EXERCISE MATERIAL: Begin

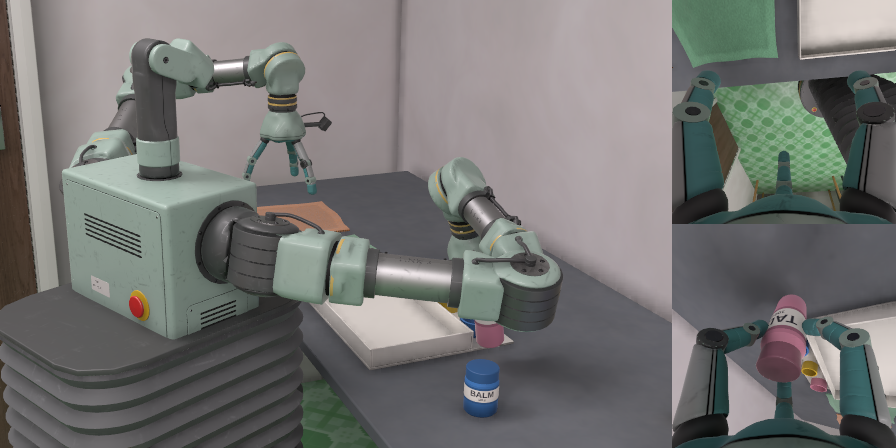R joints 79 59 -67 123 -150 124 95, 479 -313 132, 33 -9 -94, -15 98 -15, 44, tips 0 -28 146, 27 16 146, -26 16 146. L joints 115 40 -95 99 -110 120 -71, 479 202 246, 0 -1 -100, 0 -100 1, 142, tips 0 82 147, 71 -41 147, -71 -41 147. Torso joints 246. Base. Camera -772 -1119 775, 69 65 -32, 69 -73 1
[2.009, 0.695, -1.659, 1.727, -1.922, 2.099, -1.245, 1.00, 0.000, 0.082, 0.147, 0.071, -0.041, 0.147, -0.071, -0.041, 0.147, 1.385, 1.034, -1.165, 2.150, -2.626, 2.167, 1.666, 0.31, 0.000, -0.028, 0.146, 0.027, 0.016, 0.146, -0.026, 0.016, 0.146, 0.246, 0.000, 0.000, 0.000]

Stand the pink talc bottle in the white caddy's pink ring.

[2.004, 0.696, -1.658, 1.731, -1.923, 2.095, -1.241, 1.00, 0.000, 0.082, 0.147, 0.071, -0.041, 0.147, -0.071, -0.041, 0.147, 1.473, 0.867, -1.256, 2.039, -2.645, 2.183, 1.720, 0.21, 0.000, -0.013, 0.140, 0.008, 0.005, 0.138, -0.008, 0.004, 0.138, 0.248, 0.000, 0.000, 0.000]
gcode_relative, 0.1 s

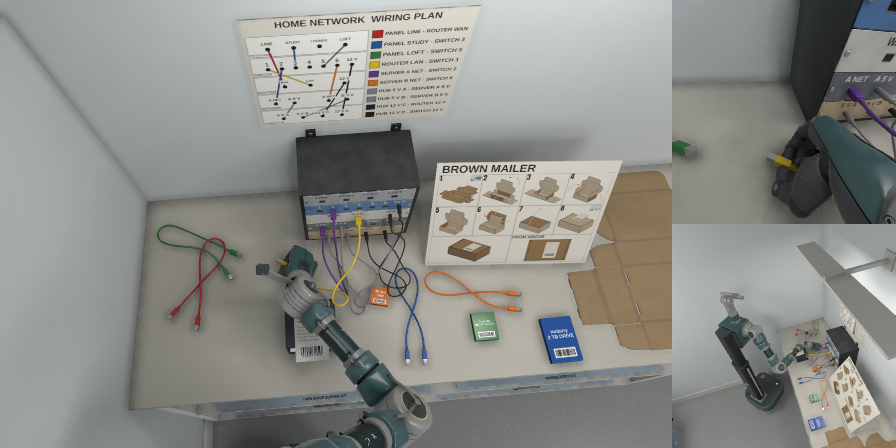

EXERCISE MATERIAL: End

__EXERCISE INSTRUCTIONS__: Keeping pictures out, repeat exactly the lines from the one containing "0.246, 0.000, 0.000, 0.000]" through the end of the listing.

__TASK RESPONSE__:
[2.009, 0.695, -1.659, 1.727, -1.922, 2.099, -1.245, 1.00, 0.000, 0.082, 0.147, 0.071, -0.041, 0.147, -0.071, -0.041, 0.147, 1.385, 1.034, -1.165, 2.150, -2.626, 2.167, 1.666, 0.31, 0.000, -0.028, 0.146, 0.027, 0.016, 0.146, -0.026, 0.016, 0.146, 0.246, 0.000, 0.000, 0.000]

Stand the pink talc bottle in the white caddy's pink ring.

[2.004, 0.696, -1.658, 1.731, -1.923, 2.095, -1.241, 1.00, 0.000, 0.082, 0.147, 0.071, -0.041, 0.147, -0.071, -0.041, 0.147, 1.473, 0.867, -1.256, 2.039, -2.645, 2.183, 1.720, 0.21, 0.000, -0.013, 0.140, 0.008, 0.005, 0.138, -0.008, 0.004, 0.138, 0.248, 0.000, 0.000, 0.000]
gcode_relative, 0.1 s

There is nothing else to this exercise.